In one preliminary study, when rOv-CPI-2 was used to stimulate human peripheral blood mononuclear cells (PBMCs) from INF individuals (n=6) and PI (n=4), it appeared that it induced a mixed IFN-γ and IL-5 response (cytokine levels were determined by ELISA) in approximately 50% of the samples (data not shown). When the cytokine responses were determined using the ELISPOT assay and PBMCs from additional individuals, 6 out of 6 PI individuals had higher (~10×) frequencies of IFN-γ than IL-5-producing cells, while in the INF group 8 out of 10 individuals had IL-5 dominated responses, and the remaining 2 were only IFN-γ responders. Although the numbers tested so far are small, it points to the possibility that in the PI, the Th1 cytokine response dominates, while a more mixed Th1/Th2 response against Ov-CPI-2 is observed in the INF individuals. Overall, the data presented in this study clearly support the notion that Ov-CPI-2 is a promising leading target of protective immunity in onchocerciasis and the results discussed justify further vaccination studies on this antigen for human use.

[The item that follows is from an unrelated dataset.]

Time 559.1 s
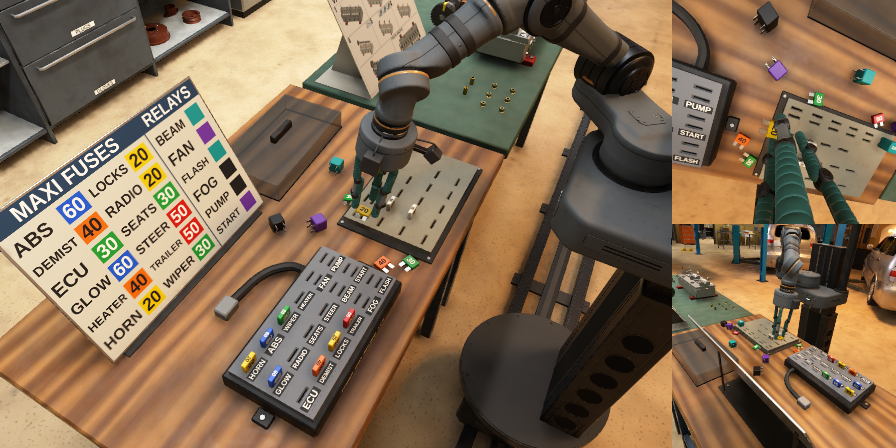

We thank Professor Steven Williams of Smith College, MA, USA and the NIAID/NIH Filariasis Research Reagent Repository Center (FR3) for supplying the O. volvulus cDNA libraries. We thank the people of the villages around Kumba, Cameroon (Marumba I, Marumba II, Boa Bakundu, Bombanda, and Bombele), who participated in the study and the personnel at the Tropical Medicine Research Station for help throughout the course of the clinical study.
The authors have declared that no competing interests exist.
This project received financial support from the National Institutes of Health (NIH) and from the United States Department of State through the J. Williams Fulbright Fellowship Programme as follows: The serum samples used in this study were collected previously by SL for similar studies using a grant from the NIH (grant No. AI42328). Molecular Biology reagents were also procured previously by SL for other studies using the NIH funds. FCN was a visiting Fulbright scholar from Cameroon, and his 9-month stay in the United States was sponsored by a travel fellowship from the J. Williams Fulbright Fellowship Programme of the United States Department of State (exchange visitor programme). The funders had no role in study design, data collection and analysis, decision to publish, or preparation of the manuscript.